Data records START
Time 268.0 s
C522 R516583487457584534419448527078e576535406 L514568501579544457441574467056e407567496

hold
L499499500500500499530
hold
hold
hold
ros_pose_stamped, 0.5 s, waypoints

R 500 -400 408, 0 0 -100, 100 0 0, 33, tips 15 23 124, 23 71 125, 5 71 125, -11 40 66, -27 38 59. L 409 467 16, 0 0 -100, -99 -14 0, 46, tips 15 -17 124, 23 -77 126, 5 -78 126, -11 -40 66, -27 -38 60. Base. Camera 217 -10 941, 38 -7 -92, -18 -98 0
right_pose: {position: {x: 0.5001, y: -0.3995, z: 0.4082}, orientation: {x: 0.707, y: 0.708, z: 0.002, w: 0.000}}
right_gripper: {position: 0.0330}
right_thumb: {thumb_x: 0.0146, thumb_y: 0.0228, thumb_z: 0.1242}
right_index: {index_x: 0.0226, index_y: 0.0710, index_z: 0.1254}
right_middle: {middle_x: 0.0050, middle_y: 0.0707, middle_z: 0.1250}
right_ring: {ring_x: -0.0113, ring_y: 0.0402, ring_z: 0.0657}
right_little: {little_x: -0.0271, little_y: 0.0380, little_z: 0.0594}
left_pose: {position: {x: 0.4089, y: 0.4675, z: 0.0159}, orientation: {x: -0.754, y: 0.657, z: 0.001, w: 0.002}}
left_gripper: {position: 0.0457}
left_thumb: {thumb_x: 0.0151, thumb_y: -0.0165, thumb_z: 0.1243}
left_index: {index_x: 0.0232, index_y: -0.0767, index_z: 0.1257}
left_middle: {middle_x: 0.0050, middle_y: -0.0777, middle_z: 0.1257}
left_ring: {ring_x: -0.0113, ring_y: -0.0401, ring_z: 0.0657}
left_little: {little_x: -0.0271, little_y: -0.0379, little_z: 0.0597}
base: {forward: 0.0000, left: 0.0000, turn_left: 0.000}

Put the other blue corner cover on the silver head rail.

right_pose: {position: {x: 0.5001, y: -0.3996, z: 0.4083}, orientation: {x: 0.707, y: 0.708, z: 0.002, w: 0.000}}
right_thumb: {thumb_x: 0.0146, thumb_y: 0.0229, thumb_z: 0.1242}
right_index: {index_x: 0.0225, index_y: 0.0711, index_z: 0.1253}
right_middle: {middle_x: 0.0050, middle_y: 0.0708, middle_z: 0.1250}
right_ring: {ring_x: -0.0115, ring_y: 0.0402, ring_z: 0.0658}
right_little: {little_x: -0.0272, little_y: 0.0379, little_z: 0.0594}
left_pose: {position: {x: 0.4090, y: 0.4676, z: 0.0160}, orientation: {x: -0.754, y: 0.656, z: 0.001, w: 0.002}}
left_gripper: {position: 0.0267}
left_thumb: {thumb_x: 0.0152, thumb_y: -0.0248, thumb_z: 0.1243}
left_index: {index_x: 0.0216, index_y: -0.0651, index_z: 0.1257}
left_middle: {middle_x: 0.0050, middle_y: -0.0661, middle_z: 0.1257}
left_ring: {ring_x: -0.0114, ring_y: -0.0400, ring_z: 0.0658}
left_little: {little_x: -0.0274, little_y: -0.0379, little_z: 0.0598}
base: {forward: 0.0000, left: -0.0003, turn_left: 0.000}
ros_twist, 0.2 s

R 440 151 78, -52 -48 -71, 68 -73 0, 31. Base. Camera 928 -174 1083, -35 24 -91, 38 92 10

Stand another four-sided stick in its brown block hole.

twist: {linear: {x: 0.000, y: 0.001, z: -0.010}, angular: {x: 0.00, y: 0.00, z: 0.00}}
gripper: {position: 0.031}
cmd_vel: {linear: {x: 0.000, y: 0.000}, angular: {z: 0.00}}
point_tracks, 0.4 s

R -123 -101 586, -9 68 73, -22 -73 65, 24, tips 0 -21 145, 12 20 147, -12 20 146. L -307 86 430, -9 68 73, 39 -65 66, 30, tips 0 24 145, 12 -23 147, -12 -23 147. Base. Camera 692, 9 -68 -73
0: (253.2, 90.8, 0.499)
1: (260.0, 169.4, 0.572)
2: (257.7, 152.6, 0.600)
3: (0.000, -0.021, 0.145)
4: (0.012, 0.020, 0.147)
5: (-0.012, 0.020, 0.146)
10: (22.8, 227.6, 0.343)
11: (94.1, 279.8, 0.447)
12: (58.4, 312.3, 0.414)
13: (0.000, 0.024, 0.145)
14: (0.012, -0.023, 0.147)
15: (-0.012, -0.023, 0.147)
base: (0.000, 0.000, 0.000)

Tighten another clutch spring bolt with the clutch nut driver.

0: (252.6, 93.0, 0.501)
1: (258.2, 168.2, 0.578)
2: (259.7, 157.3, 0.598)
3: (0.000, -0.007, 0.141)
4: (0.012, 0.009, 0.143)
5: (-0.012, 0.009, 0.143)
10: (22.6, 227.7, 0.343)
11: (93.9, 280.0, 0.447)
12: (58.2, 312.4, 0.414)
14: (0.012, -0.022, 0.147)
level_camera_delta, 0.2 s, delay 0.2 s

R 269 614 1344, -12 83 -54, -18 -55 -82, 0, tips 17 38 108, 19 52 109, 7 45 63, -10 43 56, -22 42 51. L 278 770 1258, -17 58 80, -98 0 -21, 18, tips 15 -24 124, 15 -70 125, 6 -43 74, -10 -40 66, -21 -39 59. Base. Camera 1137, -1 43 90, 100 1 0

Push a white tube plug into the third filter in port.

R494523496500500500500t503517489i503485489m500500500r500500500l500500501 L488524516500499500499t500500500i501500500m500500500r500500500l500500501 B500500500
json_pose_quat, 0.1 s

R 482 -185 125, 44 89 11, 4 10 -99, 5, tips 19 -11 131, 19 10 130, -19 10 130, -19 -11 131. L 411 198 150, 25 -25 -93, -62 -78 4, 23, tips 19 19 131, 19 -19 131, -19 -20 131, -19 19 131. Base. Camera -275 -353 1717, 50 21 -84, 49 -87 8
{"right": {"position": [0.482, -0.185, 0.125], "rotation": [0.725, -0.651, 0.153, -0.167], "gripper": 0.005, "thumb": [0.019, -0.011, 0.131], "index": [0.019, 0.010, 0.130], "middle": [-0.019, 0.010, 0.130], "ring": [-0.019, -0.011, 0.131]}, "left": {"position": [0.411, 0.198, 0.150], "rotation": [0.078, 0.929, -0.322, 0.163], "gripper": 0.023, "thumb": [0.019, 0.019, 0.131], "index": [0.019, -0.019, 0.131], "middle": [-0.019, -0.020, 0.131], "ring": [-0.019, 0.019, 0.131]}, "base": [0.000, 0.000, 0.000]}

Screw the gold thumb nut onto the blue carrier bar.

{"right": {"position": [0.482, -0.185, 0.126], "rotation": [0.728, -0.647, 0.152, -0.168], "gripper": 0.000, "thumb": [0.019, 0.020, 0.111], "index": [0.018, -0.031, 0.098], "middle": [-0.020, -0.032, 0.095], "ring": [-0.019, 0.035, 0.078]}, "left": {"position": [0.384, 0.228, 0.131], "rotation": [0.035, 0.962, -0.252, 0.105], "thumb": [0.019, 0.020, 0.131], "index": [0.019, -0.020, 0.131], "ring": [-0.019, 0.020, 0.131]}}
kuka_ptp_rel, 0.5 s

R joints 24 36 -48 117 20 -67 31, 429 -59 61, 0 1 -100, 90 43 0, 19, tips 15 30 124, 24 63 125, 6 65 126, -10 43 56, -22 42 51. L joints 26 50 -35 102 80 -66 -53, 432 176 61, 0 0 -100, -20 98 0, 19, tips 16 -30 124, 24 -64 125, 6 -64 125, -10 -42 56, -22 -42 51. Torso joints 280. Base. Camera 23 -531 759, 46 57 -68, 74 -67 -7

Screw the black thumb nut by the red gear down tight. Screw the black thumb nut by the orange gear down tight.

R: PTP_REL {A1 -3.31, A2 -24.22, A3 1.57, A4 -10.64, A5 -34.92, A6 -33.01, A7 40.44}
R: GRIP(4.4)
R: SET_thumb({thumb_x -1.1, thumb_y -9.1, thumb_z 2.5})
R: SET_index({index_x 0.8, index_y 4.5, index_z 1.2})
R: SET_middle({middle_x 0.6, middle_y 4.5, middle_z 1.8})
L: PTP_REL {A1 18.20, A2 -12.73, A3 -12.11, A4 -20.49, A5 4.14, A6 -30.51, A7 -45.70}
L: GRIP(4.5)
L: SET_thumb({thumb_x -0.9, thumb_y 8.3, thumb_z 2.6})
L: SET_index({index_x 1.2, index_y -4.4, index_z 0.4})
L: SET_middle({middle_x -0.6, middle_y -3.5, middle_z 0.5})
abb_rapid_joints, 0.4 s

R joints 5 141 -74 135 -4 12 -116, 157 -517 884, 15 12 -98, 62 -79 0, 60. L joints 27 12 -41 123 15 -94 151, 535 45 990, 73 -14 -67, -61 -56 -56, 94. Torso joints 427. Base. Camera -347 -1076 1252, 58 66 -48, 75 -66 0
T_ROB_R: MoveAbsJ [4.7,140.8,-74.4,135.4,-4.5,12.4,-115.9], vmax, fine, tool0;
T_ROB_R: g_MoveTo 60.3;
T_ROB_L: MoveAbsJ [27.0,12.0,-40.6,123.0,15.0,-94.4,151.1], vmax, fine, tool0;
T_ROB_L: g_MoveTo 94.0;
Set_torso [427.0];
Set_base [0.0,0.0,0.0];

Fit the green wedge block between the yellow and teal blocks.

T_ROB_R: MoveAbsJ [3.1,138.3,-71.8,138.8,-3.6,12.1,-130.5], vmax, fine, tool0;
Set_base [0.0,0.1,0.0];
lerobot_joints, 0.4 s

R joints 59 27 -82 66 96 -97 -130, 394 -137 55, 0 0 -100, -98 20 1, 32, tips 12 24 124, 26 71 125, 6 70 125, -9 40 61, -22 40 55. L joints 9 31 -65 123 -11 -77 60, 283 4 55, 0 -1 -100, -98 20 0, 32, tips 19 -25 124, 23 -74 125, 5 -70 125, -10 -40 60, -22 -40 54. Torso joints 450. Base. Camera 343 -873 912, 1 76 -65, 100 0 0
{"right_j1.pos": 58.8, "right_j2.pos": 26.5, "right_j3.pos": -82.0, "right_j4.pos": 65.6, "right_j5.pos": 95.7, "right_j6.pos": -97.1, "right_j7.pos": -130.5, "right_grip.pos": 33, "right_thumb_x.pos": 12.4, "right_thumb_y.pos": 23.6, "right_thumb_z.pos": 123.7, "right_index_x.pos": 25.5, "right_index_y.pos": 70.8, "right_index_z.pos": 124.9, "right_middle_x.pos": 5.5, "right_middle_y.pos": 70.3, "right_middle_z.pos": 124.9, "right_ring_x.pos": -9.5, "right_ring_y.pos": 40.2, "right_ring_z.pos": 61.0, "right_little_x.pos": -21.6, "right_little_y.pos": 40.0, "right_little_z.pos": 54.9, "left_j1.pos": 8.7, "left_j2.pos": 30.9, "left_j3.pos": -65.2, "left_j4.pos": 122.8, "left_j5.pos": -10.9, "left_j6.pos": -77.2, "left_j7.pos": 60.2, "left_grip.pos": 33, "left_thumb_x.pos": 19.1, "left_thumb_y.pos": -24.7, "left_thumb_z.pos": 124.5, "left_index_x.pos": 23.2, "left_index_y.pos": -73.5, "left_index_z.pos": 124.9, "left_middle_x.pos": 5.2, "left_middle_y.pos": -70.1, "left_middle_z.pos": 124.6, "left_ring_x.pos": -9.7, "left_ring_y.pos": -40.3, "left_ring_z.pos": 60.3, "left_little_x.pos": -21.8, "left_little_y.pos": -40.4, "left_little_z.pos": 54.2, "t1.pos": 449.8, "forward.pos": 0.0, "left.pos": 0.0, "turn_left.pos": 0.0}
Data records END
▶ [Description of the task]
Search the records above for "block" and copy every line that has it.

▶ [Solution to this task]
Stand another four-sided stick in its brown block hole.
Fit the green wedge block between the yellow and teal blocks.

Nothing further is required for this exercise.